Побыв дома два дня, Плетнев с изумлением констатировал, что деваться ему, в общем, некуда. Никакой свободы выбора у него нет – а может, и не было никогда?..
И почему-то смутно представился ему серый и влажный осенний день, гул подходящей электрички, толпа на загородном перроне, нейлоновая куртешка с «молнией», которую вечно заедало, и мать носила ее в магазин «менять», да так и не поменяла, веселые лица, хохот и обрывки разговоров, резиновые сапоги, которые уже в Москве на Сухаревке натерли ему пятку так, что ступить было больно.
Мать говорила, что у него «не ноги, а одно горе», он и вправду то и дело стирал их до кровавых мозолей. Нищее серо-желтое поле, упиравшееся в горизонт, куча мешков и ящиков, возле которых студенты навалили свои рюкзаки и телогрейки, баба в теплом платке, сказавшая язвительно, что «картошку копать – это тебе не книжку читать, понимание нужно!». И девчонка из третьей группы, попавшая к нему «в пару», они все работали «парами» – один копает, другой собирает, – которая, весело блестя глазами, объявила, что они непременно должны вон тех дураков обогнать и он, Плетнев, за это отвечает.
Девчонка то и дело перекликалась с теми двумя «дураками», на Плетнева не обращала никакого внимания, и потом, вернувшись в институт, он исподтишка наблюдал за ней, все мечтал поближе познакомиться, но очень быстро она выскочила замуж за одного из тех двоих, которых непременно нужно было опередить на картошке!
Может, это и была свобода, только он тогда ее не узнал?
Два дня Плетнев просидел в квартире почти безвылазно, лишь съездил в магазин.
И повар, и домработница были отпущены, вернутся не скоро, а есть хотелось уже сейчас.
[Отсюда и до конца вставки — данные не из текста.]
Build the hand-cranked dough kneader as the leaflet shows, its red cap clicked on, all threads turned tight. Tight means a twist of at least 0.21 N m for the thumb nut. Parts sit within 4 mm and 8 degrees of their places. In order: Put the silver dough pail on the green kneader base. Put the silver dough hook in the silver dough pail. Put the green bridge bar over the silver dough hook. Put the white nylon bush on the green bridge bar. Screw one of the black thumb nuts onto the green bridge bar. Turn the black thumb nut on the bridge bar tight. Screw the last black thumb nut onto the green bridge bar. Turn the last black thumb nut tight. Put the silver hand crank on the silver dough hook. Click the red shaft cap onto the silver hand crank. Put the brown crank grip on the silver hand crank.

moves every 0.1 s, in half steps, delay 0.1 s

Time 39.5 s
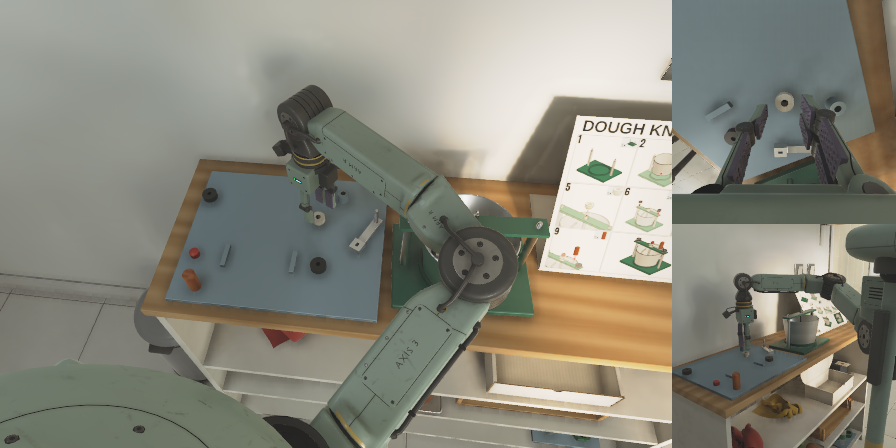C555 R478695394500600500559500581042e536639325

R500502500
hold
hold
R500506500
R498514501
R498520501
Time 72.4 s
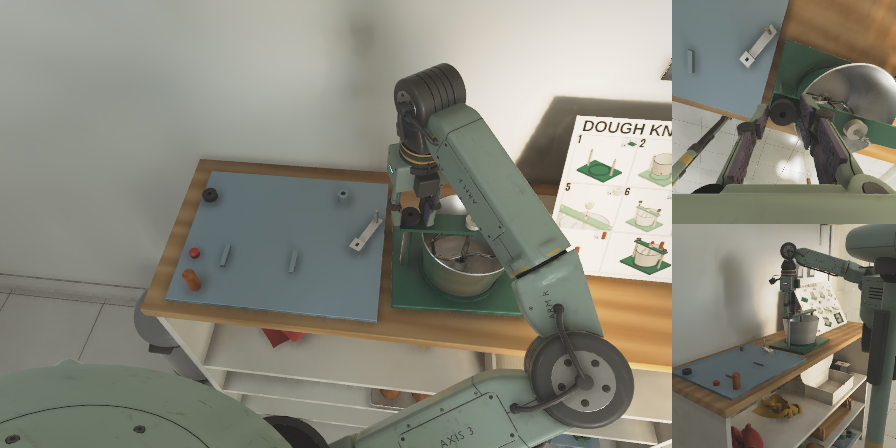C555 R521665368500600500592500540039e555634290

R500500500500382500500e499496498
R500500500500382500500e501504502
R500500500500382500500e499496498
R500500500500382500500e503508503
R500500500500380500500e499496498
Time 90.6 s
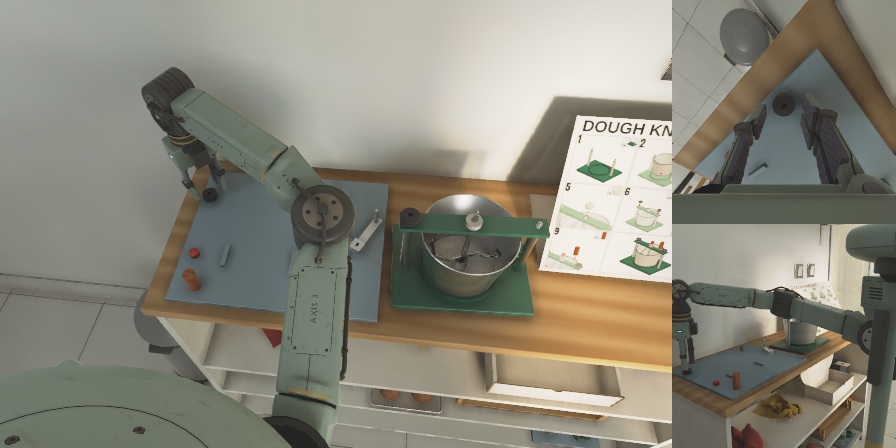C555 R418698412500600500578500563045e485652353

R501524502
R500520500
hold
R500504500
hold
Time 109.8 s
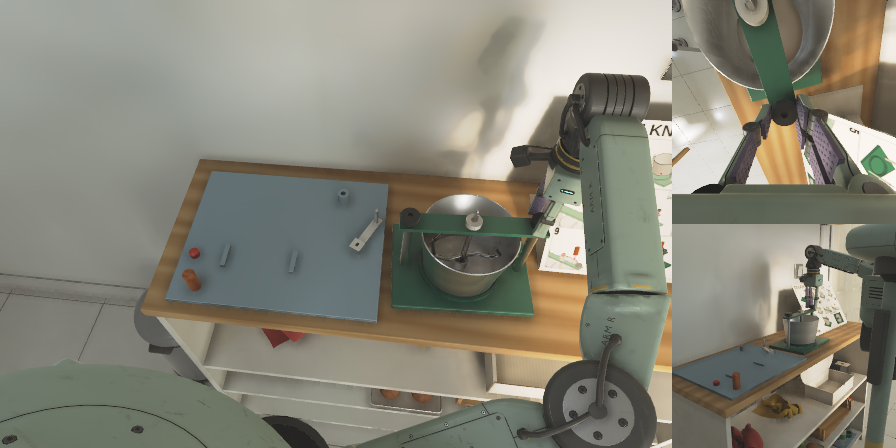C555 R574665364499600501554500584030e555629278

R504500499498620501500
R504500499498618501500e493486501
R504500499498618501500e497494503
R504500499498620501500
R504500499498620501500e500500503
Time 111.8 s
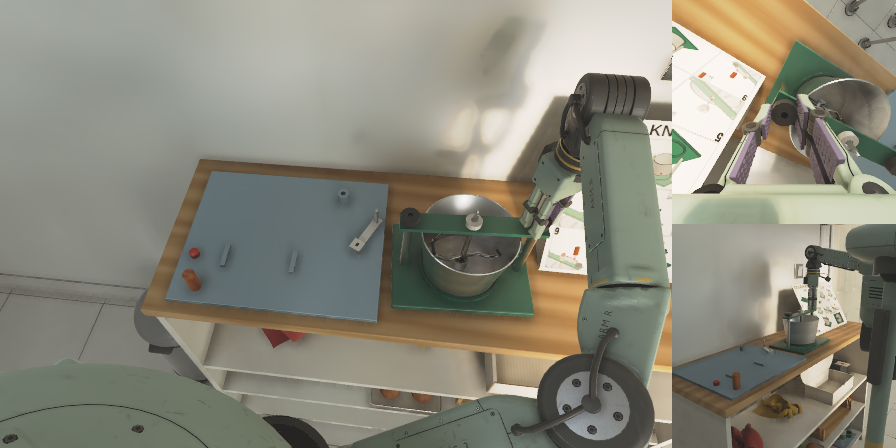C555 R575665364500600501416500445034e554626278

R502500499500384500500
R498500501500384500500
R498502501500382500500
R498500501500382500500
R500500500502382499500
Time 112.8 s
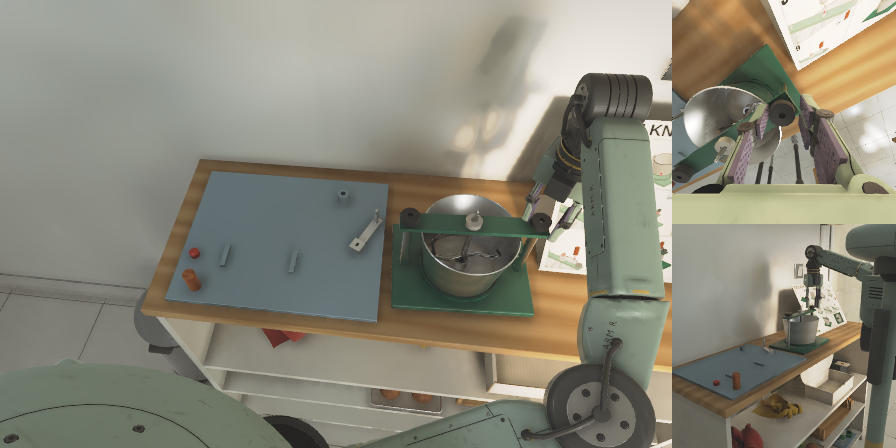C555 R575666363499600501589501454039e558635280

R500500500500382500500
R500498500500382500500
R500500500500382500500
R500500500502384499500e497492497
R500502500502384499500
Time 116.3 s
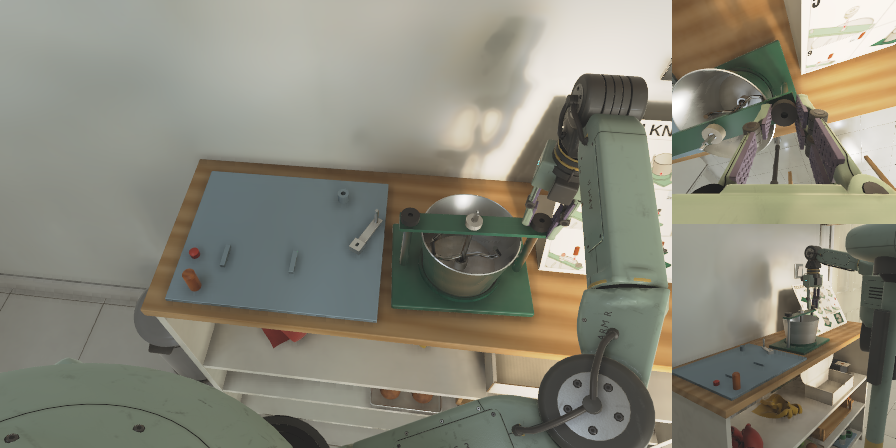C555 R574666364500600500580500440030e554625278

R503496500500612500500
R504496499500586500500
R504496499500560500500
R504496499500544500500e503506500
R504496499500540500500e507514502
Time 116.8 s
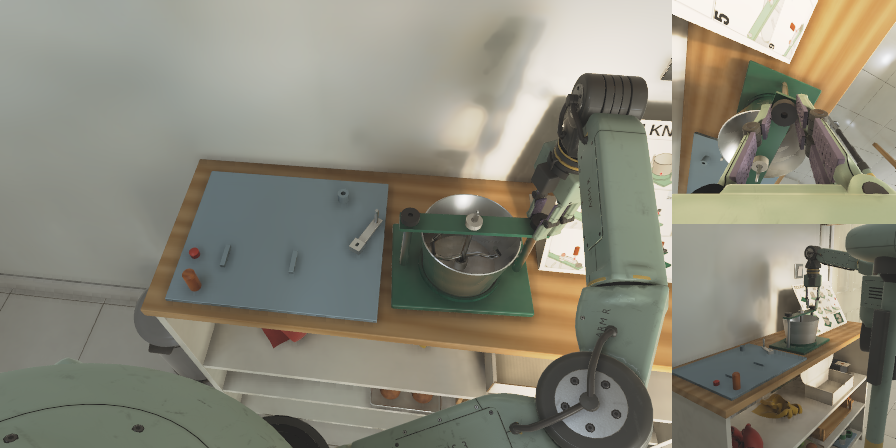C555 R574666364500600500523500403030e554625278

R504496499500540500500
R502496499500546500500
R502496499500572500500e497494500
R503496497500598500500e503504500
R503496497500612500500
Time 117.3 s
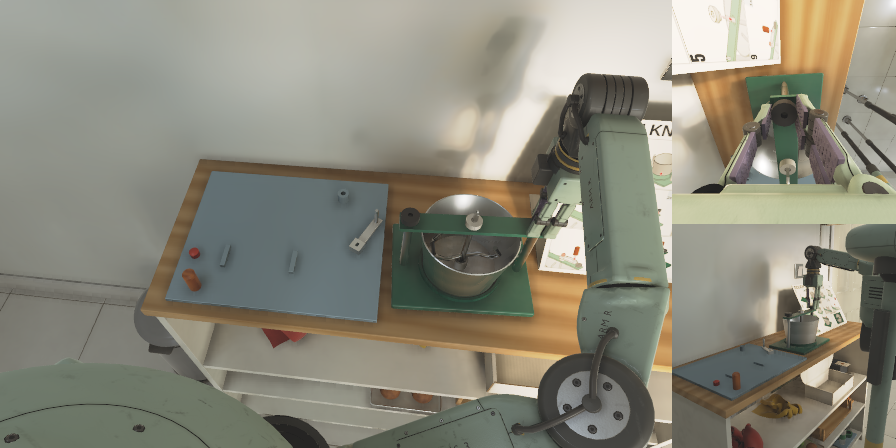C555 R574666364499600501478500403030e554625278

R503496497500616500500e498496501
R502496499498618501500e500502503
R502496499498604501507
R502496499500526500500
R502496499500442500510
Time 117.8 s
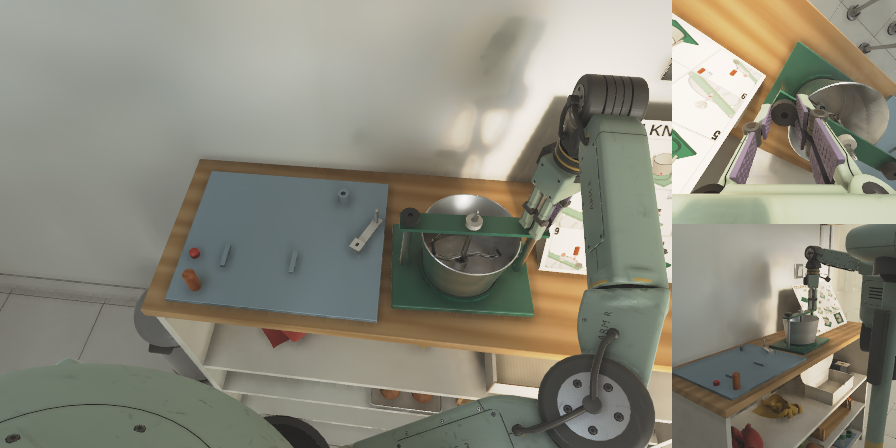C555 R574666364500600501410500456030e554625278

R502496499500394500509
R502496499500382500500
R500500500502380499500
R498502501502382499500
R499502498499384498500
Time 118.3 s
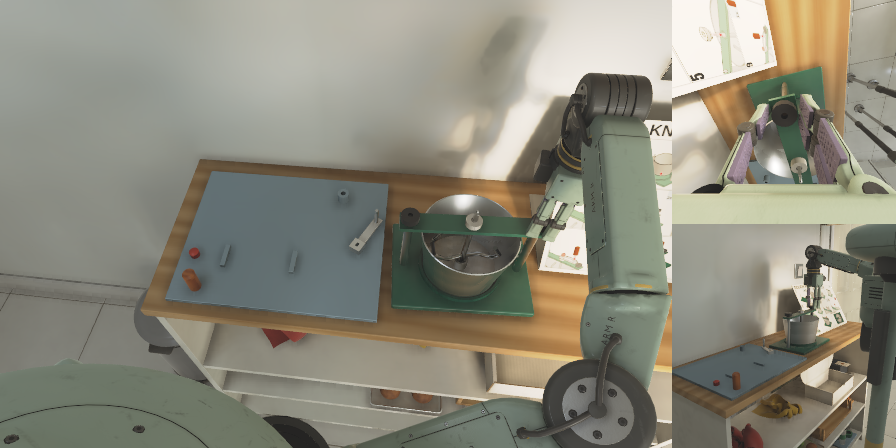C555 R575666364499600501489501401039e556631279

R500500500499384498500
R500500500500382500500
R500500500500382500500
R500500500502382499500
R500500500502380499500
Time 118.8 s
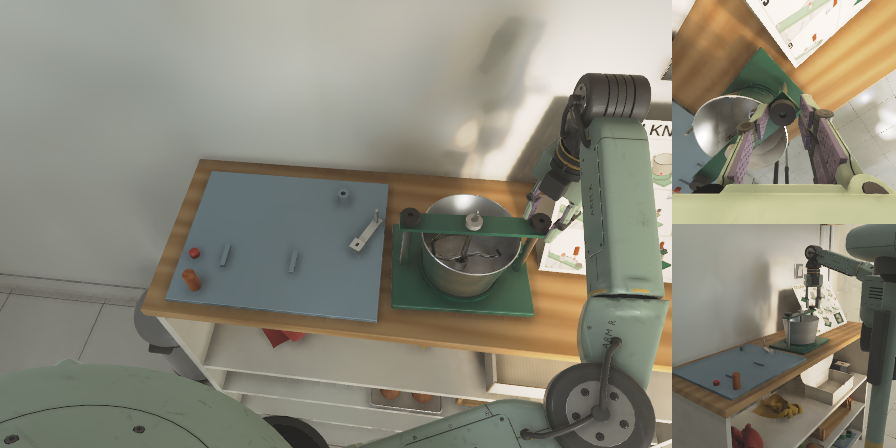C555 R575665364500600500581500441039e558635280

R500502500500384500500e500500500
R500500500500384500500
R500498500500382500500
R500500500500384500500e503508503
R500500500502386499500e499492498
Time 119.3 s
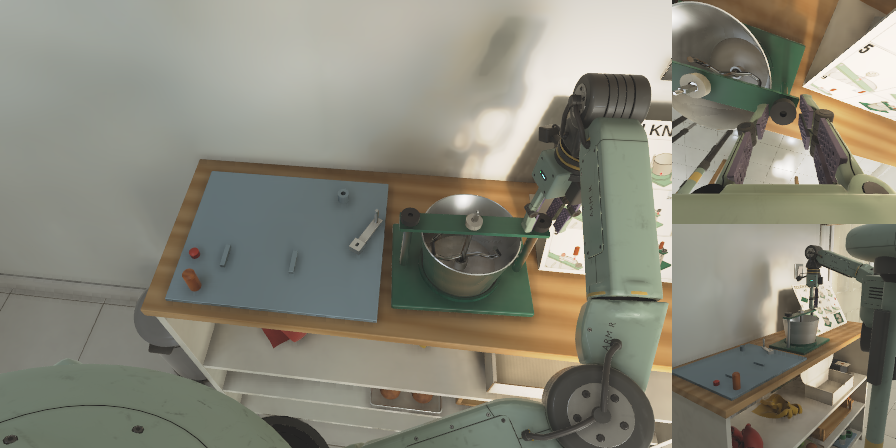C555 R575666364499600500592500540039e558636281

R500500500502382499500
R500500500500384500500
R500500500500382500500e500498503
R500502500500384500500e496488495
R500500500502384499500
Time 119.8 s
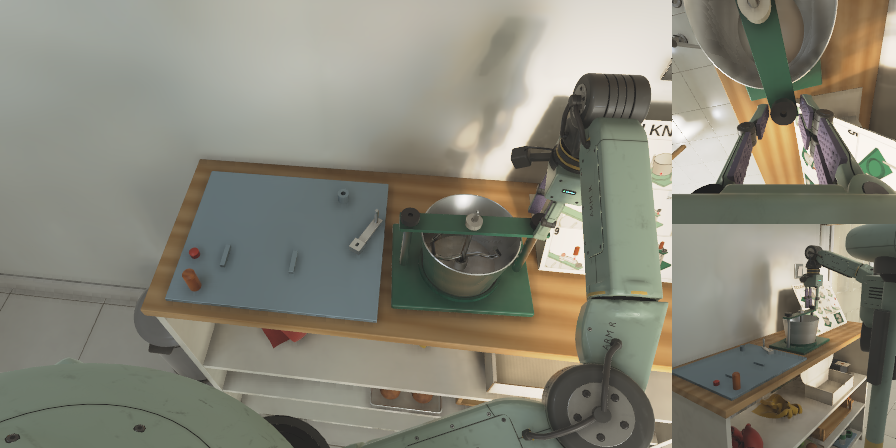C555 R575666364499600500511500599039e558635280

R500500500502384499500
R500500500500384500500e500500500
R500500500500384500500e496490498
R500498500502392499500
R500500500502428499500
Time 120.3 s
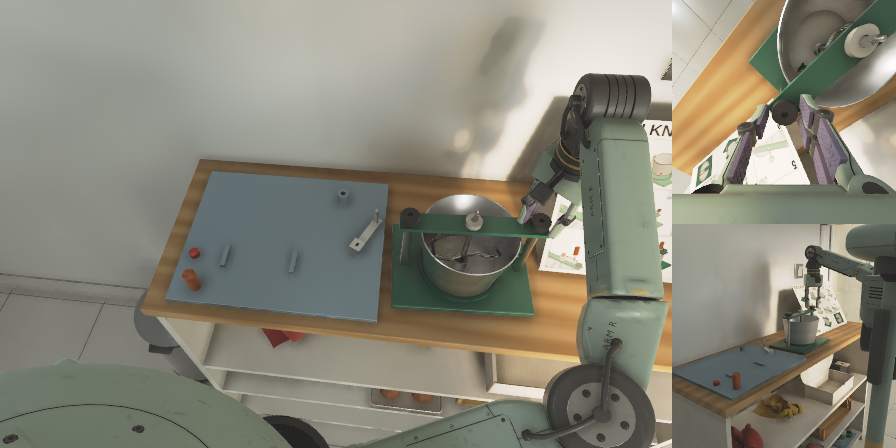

Еда показалась ему невкусной, как будто он по ошибке купил муляжи из папье-маше. Вроде все похоже на настоящее, и даже краше настоящего, но вкуса никакого не имеет.
В середине своей третьей московской ночи Плетнев встал, потому что лежать надоело, включил было телевизор, но сразу выключил – показывали какой-то замшелый американский фильм, выдавая его за новый, и перевод был ужасным, слушать тошно.
Лучше бы не переводили.
Он походил по комнатам, закинув на шею руки, потом поприседал немного – просто так – и опять стал ходить.
…Ну, что ты ходишь? Если ты ходишь потому, что жизнь твоя не удалась и богатые тоже плачут, так это вранье. В четыре утра врать самому себе нельзя, и не ври.